Acute GVHD developed in 8 of 10 allogeneic patients; it was grade I in 4 patients and grade II in another 4 patients. Chronic GVHD developed in 3 patients (extensive disease in 1) and was absent in 6 patients (1 patient was not evaluable for chronic GVHD because of early death).

This report indicates that patients with refractory or recurrent low-grade lymphoma have a better chance of cure when they are treated with allogeneic BMT than with autologous BMT. The difference in outcome between both treatment modalities is even more remarkable in light of the fact that most allogeneic patients had chemotherapy-resistant disease, whereas all autologous patients had chemotherapy-sensitive disease. Although the numbers of patients are small and the results are coming from a nonrandomized comparison, the data are helpful to make treatment options for younger patients with poor-risk low-grade lymphoma.

So far, treatment results of allogeneic BMT for patients with low-grade lymphoma are very scarce. There is only one study, from the Houston group, reporting the results of 10 allografted patients.8 Eight of them achieved CR and none showed disease progression at the time of report. Our results with allogeneic BMT for low-grade are fully compatible with their data. A recent report of the International Bone Marrow Transplant Registry (IBMTR), assembling the patients worldwide, is supportive for the curative potential of allogeneic BMT for low-grade lymphoma.13 It shows that patients surviving disease-free beyond 2 years after BMT are likely to be cured of the disease. On the other hand, numerous patients with intermediate-grade and high-grade lymphoma have been allografted,14-18 and one can conclude from these reports that a substantial number of these patients are cured by allogeneic BMT and that the putative graft-versus-aggressive lymphoma effect appears to exist.15,16 18 

There have been numerous reports describing excellent early results with autologous BMT or PBSCT for patients with low-grade lymphoma in an early or later phase of their disease.19-23 However, a continued pattern of relapse is generally seen with prolonged follow-up, consistent with our results of autologous BMT for chemotherapy-sensitive low-grade lymphoma. It might be possible for our patients as well as those reported in the literature that the higher relapse rate occurring after autologous BMT/PBSCT than after allogeneic BMT is due in part to the presence of malignant cells in the autologous transplants.

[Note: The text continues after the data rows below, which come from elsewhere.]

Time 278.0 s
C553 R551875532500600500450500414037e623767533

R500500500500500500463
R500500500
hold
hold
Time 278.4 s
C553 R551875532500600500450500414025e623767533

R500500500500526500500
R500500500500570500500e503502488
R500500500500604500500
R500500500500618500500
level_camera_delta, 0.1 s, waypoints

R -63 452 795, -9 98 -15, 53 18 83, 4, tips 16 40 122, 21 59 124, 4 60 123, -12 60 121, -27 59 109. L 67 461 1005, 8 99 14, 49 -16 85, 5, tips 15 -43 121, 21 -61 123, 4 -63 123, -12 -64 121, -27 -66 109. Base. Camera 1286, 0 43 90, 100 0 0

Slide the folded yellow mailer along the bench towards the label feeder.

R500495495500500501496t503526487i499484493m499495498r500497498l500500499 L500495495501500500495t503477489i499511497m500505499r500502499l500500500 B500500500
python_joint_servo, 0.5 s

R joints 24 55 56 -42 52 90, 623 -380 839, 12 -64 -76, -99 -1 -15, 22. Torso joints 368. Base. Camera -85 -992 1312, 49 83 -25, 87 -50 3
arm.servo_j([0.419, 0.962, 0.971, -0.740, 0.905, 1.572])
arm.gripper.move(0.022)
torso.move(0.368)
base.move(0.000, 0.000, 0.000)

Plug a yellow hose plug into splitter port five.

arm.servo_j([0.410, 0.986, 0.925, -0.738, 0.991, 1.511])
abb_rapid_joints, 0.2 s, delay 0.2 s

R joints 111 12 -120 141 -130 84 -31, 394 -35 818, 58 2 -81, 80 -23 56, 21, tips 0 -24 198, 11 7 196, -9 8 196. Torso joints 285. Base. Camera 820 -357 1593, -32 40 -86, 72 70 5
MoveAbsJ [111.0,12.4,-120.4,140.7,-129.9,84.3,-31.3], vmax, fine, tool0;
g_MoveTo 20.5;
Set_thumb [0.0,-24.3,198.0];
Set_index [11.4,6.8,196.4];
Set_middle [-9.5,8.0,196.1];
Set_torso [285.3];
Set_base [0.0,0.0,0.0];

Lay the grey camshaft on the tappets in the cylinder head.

It is clear that treatment-related mortality differs between autologous BMT/PBSCT and allogeneic BMT and one can assume that T-cell–depleted allogeneic BMT has a 10% to 15% higher mortality rate10,24-26 than autologous BMT/PBSCT.21-23 27 Nevertheless, the much higher rate of relapse or disease progression occurring after autologous BMT eventually will turn the scale in favor of allogeneic BMT for patients with low-grade lymphoma. However, it is important to note that allogeneic BMT is applicable only to a minority of patients with low-grade lymphoma because of the fact that most of the patients are diagnosed when they are more than 60 years of age and the shortage of HLA-compatible donors for many of the younger patients.

We conclude from this study that allogeneic BMT is preferable to autologous BMT in younger patients with poor-risk low-grade lymphoma. Furthermore, the large difference in relapse or disease progression between autologous and allogeneic BMT indicates the existence of a graft-versus-indolent lymphoma effect.